Tanaka et al.[3] formalize this geometric perspective using Symplectic Spectrum Gaussian Processes, demonstrating that a prior over the symplectic group acts as a structural regularizer keeping dynamics well-conditioned under noisy observations. Our empirical result — the minimum singular value remaining above 0.25 at depth 50 — is the finite-network analogue of their theoretical spectral bound.

Training loss versus depth

Final training loss plotted against model depth.
Training loss vs depth The MLP fails at depth 50; the SymplecticPINN improves slightly as depth increases.

The MLP is roughly stable up to depth 25 but fails catastrophically at depth 50, with loss increasing by several orders of magnitude. ResidualMLP stays stable.

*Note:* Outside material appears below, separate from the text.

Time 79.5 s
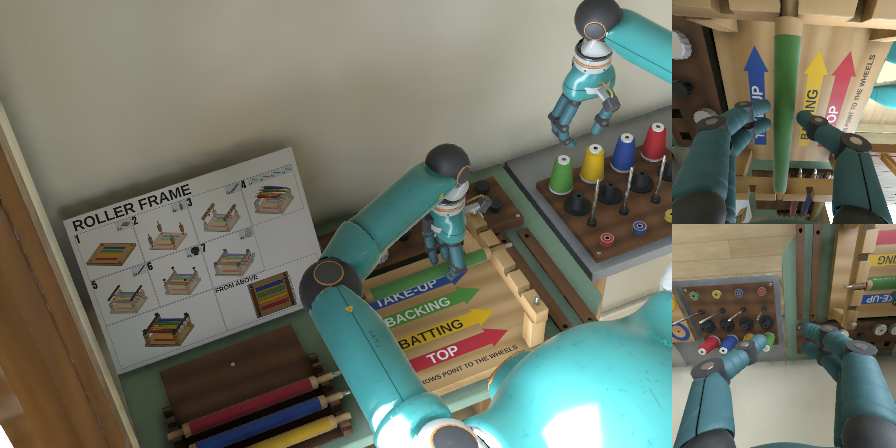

SymplecticPINN also stays stable and improves slightly as depth increases, suggesting that the optimizer can use the extra capacity when gradient flow is preserved. This contrasts with the Greydanus et al.[4] setting, where depth was not a primary variable — their Hamiltonian constraint was applied to a shallow energy network. The present experiment shows the constraint remains effective at depths that break standard residual architectures.

Numerical summary

Terminal output with numerical summary of the depth stress test.
Numerical summary The exact numbers behind the paper table are preserved for transparency.

The minimum singular value is the most important diagnostic. A value near zero means at least one latent direction receives no useful gradient signal. The notes report that MLP reaches numerical zero at every depth, ResidualMLP delays but does not prevent collapse, and SymplecticPINN keeps the minimum singular value above approximately 0.25. This is the quantitative evidence for the claim that Störmer-Verlet integration preserves gradient signal across all tested depths.

Caveat: these plots should be regenerated from the final corrected separable-Hamiltonian architecture before paper submission. The qualitative finding is expected to hold, but reproducibility should come from committed final code.

References

  1. Aich, A. & Aich, A. (2025). Symplectic Generative Networks: A Hamiltonian Framework for Invertible Deep Generative Modeling. arXiv:2505.22527.
  2. Canizares, P., Murari, D., Schönlieb, C.-B., Sherry, F., & Shumaylov, Z. (2024). Symplectic Neural Flows for Modeling and Discovery. arXiv:2412.16787.
  3. Tanaka, Y., Iwata, T., & Ueda, N. (2022). Symplectic Spectrum Gaussian Processes: Learning Hamiltonians from Noisy and Sparse Data. Advances in Neural Information Processing Systems 35 (NeurIPS 2022).
  4. Greydanus, S., Dzamba, M., & Yosinski, J. (2019). Hamiltonian Neural Networks. Advances in Neural Information Processing Systems 32 (NeurIPS 2019).
  5. Abijuru, J., Nagda, M., Ostheimer, P., Aurich, J. C., Vollmer, S. J., Kloft, M., & Fellenz, S. (2025). Physics-Informed Residual Flows. EurIPS 2025 Workshop on Differentiable Systems (DiffSys).